Dans cette perspective, chacun gagne sa place assignée suivant l’ordre
prescrit, sans souci d’une statue portant le flambeau de la Liberté.
Quel
séisme intellectuel s’il existait une véritable liberté d’expression, qui
rendrait public ce qu’entendent et voient Shaimaa Al Sabbagh dans le rôle de
Shéhérazade, et sous les traits de Léo Ferré l’aède continuant de pianoter, pendant
que devant le club attablé prend la parole Kapitotal… Lagarde :
Je déclare ouverte la Conférence de Paix pour un monde juste, où régneront nos
valeurs occidentales. Permettez-moi, comme Française, de revenir sur le bal
tragique de Charlie-Hebdo, le 7 janvier dernier. Ce matin-là, le
quotidien Les Echos – qui appartient à notre ami Bernard Arnault –
publiait la proclamation du ministre Emmanuel Macron : « Les
jeunes français doivent avoir envie de devenir milliardaires ». Ne
s’est-il pas trouvé, jusque dans son propre parti, de vils esprits attardés pour
chahuter cette phrase que n’eût pas reniée Jean Jaurès ? Et ils accusent
le ministre d’avoir fait sa fortune à la banque Rothschild ! Nous croyons qu’un
tel programme devrait être celui des jeunes dans le monde entier…

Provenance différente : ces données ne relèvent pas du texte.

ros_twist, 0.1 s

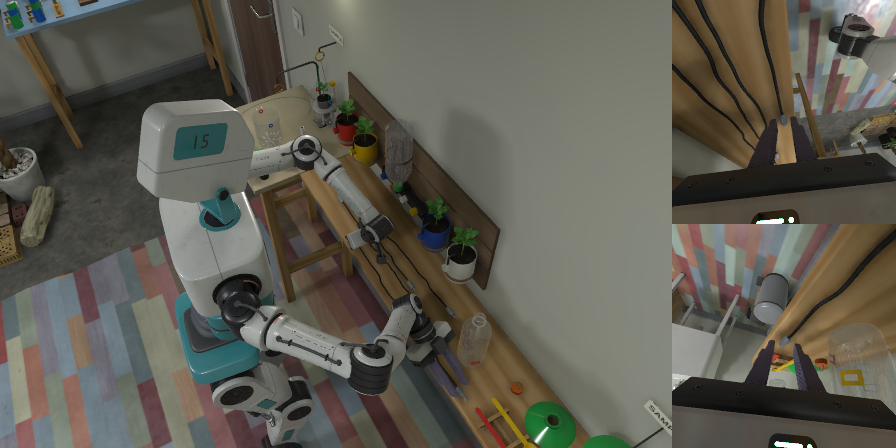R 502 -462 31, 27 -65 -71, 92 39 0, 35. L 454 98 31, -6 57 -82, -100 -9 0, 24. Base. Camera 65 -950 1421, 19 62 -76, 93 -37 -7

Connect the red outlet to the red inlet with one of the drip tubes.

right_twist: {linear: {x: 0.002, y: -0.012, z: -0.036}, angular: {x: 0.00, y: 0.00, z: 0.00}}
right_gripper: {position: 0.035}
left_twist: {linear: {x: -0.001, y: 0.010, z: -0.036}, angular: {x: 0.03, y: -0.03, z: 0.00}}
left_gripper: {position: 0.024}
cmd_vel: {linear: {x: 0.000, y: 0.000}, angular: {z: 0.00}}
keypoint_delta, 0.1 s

Erdogan : Notre système international n’existe que par la loi du plus fort.
Ceux qui dominent ont déclaré la guerre au monde et l’ont gagnée. Il y a cent ans,
l’Empire ottoman était puissant. Il fut vaincu par l’Occident, et toutes les
pourritures en Orient viennent du découpage de son cadavre. C’est le point de
départ de notre appui à l’Etat islamique et au djihad. Nous aussi pouvons gérer
une divinité à laquelle nous ne croyons pas !
Salman Al Saoud : La Péninsule arabique est devenue centre de gravité de l’idolâtrie
du marché. Toutes nos capitales rivalisent pour ériger la plus haute tour du monde.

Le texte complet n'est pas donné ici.